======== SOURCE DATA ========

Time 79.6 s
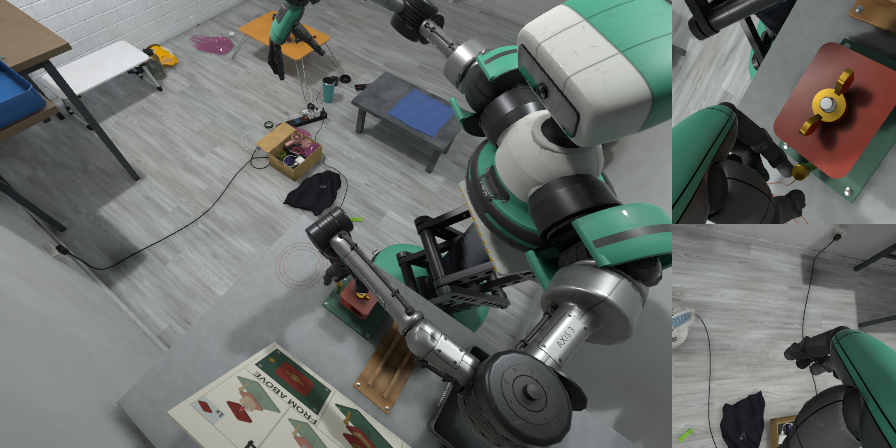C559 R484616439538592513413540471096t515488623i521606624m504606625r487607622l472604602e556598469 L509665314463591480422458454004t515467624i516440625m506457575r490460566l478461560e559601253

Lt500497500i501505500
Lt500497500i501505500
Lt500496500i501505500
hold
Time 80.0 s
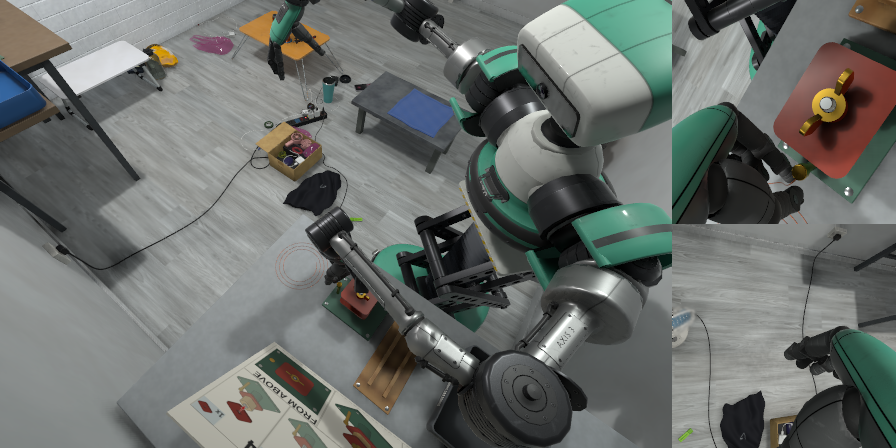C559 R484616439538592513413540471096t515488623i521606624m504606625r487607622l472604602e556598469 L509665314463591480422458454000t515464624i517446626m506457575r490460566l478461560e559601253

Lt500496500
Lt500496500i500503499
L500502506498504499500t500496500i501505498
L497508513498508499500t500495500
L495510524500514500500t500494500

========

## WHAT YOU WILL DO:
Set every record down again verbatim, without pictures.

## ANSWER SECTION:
Time 79.6 s
C559 R484616439538592513413540471096t515488623i521606624m504606625r487607622l472604602e556598469 L509665314463591480422458454004t515467624i516440625m506457575r490460566l478461560e559601253

Lt500497500i501505500
Lt500497500i501505500
Lt500496500i501505500
hold
Time 80.0 s
C559 R484616439538592513413540471096t515488623i521606624m504606625r487607622l472604602e556598469 L509665314463591480422458454000t515464624i517446626m506457575r490460566l478461560e559601253

Lt500496500
Lt500496500i500503499
L500502506498504499500t500496500i501505498
L497508513498508499500t500495500
L495510524500514500500t500494500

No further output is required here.